Thursday, November 18, 2010

Murat Yeni (Maceracı) İle Ropörtaj



Murat Yeni (Maceracı) Ropörtajı


“İnsanın hayali olmalı; ama bu, Rabbimin yaratacağını bilmekten daha ileri bir hayal olmamalı.”



Samimiyetiyle gönülleri fetheden Maceracı Ağabeyimiz ile günler öncesinden görüştük bir söyleşi yapmak adına. Ve memnuniyetle kabul edeceğini söyleyince günü kararlaştırıp yola düştük. Samanyolu Fanları’nın programlara karşı yeterli ilgiyi göstermediğini düşünüyor Maceracı Ağabeyimiz. “Bunu değiştirmek gerçek ‘Samanyolu’ Fanları’nın elinde” diyen Sevgili Murat Yeni Ağabeyimiz ile başbaşa bırakıyoruz sizleri...

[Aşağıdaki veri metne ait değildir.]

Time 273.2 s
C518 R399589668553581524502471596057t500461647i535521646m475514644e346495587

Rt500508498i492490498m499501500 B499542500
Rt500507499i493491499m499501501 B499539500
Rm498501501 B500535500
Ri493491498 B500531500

Samanyolu Fanları: Murat Yeni’yi sizin ağzınızdan tanıyabilir miyiz?

Murat Yeni: 1975 doğumluyum, evliyim. Rabbim bağışlarsa bir tane evladım, kız çocuğum var. İsmi Nedret Şevval. 17 yıldır radyo ve televizyon programcılığına devam ediyorum. İlk olarak Kanal A televizyonunda başladım. Sonra Işık Tv, ardından Samanyolu Televizyonu oldu. Muhtelif radyolarda çalıştım, daha sonra Dünya Radyo dönemi oldu. Tabiî herkesin bildiği Maceracı programı ile insanların karşısına çıktım. Bir ara dünyaya açıldık, sonra tekrar Anadolu’da devam etme kararı aldık. Yeni sezonda Anadolu’dayız inşallah.


Samanyolu Fanları: Samanyolu Televizyonu ile nasıl tanıştınız?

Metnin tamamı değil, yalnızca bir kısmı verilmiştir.